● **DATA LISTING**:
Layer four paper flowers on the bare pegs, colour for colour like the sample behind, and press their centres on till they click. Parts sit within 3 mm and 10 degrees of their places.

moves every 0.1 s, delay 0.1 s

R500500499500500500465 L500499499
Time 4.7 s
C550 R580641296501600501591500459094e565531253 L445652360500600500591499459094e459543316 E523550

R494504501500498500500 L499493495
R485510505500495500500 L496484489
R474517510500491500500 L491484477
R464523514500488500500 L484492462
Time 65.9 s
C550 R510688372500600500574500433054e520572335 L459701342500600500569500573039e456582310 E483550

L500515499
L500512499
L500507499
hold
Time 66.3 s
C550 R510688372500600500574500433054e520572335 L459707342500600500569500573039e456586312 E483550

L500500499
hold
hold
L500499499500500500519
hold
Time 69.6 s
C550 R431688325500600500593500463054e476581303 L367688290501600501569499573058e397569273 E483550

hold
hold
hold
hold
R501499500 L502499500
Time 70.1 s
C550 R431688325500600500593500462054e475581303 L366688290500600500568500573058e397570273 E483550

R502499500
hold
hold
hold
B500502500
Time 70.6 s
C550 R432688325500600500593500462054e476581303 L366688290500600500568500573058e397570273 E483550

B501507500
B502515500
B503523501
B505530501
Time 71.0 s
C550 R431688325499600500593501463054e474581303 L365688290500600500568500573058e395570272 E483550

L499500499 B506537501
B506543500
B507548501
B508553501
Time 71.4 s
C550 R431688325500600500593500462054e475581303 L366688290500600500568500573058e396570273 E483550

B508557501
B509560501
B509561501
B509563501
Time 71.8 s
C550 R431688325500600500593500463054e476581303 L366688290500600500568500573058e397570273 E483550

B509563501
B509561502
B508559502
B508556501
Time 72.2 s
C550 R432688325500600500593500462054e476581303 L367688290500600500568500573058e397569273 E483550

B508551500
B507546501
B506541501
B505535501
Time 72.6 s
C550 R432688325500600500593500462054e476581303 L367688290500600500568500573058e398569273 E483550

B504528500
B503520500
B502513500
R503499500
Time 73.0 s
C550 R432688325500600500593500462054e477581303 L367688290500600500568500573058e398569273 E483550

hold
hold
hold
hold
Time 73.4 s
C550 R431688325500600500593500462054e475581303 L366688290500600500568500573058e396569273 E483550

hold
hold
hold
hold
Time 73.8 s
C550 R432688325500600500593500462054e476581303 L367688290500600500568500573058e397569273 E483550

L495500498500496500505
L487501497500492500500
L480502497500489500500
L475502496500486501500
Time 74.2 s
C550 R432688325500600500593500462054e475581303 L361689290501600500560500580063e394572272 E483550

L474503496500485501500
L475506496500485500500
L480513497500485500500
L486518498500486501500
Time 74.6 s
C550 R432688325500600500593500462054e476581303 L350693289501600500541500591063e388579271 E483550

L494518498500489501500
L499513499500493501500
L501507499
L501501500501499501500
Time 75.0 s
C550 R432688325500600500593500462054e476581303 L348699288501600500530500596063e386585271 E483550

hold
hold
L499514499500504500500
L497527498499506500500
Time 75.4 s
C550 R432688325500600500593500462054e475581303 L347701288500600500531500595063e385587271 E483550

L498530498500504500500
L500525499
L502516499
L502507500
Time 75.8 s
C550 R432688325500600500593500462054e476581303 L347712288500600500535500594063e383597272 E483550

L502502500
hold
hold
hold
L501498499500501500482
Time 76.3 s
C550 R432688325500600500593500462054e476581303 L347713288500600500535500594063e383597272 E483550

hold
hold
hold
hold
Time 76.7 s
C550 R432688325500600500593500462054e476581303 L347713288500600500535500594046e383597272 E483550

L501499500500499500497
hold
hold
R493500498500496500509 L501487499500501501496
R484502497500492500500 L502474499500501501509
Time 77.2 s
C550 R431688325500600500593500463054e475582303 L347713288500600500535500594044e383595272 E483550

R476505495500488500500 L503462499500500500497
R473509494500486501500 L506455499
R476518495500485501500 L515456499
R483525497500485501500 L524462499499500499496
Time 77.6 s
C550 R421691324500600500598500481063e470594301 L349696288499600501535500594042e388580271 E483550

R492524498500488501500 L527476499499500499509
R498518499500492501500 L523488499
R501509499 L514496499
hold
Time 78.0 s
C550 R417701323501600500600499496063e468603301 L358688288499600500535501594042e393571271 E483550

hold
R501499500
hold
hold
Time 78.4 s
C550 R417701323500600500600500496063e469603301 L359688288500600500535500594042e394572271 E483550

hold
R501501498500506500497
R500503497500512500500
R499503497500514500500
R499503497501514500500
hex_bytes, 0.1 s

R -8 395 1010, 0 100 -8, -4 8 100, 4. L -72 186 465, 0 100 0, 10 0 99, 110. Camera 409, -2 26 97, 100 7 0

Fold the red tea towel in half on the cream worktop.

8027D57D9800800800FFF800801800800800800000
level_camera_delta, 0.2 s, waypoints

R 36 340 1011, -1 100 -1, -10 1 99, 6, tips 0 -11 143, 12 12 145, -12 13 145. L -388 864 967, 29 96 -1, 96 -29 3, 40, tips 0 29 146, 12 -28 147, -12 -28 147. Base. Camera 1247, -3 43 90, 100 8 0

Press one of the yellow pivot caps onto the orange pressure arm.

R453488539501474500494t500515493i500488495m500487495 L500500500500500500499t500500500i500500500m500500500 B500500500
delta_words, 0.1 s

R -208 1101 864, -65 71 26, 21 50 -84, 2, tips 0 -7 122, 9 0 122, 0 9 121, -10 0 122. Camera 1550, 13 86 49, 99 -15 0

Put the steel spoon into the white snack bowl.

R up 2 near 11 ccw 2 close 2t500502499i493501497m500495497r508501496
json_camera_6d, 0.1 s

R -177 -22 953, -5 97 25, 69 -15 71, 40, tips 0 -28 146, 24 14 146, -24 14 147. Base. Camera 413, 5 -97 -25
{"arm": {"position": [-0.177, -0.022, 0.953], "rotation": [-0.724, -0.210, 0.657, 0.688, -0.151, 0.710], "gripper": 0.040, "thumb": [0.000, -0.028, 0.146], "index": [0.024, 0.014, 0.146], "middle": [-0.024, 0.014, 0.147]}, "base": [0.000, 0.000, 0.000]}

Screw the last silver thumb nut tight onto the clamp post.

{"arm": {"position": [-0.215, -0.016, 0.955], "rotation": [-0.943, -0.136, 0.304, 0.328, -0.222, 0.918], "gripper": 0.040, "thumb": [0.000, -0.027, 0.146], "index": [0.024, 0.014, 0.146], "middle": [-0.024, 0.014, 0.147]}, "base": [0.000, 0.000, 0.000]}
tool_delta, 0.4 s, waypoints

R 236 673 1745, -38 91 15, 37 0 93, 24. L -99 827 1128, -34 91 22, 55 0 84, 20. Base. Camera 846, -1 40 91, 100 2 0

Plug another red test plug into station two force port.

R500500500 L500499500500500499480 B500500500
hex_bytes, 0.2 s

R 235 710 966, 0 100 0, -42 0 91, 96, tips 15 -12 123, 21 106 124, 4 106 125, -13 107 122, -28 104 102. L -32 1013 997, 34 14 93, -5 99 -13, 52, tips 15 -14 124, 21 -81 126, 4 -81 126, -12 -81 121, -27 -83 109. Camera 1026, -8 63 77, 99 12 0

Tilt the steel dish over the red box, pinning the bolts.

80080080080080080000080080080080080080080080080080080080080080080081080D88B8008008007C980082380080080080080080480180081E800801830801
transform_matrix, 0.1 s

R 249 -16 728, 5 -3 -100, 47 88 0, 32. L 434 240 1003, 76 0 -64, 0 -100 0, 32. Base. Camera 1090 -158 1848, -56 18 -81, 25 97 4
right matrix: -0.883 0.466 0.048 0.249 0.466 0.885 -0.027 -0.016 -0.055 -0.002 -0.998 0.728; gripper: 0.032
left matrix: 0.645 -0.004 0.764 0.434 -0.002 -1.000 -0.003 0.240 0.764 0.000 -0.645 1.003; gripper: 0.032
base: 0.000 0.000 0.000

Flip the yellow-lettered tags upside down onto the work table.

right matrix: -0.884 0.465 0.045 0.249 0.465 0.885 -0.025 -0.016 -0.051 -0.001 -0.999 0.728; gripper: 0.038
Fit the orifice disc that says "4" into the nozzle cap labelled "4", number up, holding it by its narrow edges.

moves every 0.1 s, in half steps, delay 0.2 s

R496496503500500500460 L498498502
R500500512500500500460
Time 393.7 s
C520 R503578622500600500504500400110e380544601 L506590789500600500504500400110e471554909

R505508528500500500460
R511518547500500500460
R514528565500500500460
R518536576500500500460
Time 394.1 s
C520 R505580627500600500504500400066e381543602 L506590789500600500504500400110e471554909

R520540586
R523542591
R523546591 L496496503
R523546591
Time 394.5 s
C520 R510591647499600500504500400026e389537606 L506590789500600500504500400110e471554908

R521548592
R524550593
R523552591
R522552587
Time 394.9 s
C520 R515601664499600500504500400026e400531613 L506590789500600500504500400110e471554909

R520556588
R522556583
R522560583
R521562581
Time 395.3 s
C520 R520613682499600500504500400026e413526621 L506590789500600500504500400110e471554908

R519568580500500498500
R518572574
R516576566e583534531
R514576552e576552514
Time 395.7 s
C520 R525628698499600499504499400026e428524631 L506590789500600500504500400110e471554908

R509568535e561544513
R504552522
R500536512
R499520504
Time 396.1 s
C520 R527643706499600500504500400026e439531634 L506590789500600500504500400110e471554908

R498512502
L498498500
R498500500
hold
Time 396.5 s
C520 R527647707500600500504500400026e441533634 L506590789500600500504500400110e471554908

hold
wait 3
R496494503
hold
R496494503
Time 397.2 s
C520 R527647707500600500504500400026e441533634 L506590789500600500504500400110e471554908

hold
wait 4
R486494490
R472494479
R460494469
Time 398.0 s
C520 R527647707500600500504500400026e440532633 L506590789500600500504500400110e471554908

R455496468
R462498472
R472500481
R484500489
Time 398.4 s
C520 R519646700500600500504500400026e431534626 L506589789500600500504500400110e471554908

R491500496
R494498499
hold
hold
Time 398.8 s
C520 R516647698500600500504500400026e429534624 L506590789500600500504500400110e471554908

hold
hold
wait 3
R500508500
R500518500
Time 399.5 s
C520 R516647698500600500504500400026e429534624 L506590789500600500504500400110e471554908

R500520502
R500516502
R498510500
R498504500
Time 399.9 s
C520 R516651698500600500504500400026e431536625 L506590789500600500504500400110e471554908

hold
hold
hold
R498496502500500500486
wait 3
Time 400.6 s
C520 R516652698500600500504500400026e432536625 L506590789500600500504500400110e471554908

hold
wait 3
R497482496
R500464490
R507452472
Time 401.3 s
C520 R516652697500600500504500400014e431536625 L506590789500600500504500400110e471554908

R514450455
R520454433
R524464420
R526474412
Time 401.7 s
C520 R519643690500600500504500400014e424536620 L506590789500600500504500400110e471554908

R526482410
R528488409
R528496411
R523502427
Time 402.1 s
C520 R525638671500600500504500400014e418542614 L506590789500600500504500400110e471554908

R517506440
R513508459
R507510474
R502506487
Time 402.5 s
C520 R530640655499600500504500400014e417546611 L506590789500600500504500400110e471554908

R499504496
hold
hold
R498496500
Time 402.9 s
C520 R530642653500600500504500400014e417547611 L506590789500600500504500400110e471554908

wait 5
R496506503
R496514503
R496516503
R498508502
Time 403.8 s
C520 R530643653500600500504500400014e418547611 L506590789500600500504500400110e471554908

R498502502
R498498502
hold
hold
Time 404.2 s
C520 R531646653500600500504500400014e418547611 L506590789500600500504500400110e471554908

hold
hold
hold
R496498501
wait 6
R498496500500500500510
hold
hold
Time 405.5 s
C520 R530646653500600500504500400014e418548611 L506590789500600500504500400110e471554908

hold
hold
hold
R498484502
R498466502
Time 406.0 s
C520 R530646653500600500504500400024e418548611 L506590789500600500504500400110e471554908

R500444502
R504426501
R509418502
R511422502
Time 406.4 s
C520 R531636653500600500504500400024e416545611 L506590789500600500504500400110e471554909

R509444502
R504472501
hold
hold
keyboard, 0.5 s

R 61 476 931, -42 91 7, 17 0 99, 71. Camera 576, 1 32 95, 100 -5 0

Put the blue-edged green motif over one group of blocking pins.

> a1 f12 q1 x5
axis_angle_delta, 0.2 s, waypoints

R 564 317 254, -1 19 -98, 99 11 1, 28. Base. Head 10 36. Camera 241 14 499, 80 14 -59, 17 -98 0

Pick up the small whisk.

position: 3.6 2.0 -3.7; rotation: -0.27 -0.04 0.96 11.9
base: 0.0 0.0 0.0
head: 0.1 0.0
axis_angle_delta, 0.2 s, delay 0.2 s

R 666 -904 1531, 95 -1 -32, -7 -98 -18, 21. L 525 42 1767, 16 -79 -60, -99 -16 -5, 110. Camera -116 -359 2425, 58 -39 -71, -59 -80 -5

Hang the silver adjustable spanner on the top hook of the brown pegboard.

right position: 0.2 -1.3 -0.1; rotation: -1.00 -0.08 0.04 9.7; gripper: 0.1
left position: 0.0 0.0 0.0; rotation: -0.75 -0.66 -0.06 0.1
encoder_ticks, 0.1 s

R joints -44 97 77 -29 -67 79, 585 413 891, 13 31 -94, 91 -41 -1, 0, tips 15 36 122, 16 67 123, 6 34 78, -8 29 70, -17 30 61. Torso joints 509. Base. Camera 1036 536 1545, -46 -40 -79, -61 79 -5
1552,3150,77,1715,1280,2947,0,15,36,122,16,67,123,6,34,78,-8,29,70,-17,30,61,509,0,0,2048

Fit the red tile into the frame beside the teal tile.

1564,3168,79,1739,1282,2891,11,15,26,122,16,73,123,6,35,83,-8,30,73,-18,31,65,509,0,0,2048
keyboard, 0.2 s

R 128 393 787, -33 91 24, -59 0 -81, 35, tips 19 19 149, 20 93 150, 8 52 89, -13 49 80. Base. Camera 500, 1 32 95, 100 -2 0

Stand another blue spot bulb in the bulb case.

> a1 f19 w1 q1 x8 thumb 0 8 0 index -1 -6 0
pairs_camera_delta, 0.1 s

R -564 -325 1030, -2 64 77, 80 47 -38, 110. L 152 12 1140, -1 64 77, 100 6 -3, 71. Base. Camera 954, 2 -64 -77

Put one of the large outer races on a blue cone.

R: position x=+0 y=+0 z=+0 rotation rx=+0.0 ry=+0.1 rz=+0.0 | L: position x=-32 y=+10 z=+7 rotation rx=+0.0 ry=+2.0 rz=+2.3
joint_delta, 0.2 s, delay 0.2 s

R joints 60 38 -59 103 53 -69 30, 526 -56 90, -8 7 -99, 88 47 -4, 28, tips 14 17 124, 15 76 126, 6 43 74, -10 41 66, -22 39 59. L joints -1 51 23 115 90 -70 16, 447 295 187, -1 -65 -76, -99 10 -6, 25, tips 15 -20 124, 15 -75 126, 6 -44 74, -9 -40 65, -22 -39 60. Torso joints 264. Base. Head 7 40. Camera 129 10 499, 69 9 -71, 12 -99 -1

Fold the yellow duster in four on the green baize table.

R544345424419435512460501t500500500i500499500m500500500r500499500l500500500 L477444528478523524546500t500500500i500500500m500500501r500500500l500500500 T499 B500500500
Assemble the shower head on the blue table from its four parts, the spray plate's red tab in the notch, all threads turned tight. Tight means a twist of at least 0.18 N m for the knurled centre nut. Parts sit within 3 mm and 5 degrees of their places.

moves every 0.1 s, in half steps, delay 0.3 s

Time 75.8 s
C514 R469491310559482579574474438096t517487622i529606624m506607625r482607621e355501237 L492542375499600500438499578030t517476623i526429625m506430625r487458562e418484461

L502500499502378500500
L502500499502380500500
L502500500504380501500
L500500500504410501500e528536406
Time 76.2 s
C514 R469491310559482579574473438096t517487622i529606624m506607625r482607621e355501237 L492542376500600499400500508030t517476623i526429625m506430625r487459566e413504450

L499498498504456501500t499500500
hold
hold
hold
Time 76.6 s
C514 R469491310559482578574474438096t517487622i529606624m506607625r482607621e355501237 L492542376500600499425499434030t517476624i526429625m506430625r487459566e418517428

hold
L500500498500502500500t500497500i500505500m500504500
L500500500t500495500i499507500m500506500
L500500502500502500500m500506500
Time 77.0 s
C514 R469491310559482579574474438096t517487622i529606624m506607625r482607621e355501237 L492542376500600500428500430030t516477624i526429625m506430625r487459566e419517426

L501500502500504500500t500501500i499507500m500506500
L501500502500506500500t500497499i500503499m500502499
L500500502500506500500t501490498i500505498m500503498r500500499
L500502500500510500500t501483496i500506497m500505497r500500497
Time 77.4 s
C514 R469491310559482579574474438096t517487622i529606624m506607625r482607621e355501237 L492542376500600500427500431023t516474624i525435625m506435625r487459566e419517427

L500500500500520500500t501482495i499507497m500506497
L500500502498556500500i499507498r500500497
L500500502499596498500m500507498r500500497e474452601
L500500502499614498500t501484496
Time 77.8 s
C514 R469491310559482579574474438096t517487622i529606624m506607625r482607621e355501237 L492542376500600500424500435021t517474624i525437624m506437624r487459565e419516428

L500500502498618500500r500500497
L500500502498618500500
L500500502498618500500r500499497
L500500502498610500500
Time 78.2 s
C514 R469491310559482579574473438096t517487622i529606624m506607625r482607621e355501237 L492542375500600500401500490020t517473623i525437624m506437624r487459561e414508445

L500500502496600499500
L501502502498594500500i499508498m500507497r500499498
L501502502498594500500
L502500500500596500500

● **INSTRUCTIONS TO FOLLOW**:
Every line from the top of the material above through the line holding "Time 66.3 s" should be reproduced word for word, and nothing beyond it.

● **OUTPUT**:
Layer four paper flowers on the bare pegs, colour for colour like the sample behind, and press their centres on till they click. Parts sit within 3 mm and 10 degrees of their places.

moves every 0.1 s, delay 0.1 s

R500500499500500500465 L500499499
Time 4.7 s
C550 R580641296501600501591500459094e565531253 L445652360500600500591499459094e459543316 E523550

R494504501500498500500 L499493495
R485510505500495500500 L496484489
R474517510500491500500 L491484477
R464523514500488500500 L484492462
Time 65.9 s
C550 R510688372500600500574500433054e520572335 L459701342500600500569500573039e456582310 E483550

L500515499
L500512499
L500507499
hold
Time 66.3 s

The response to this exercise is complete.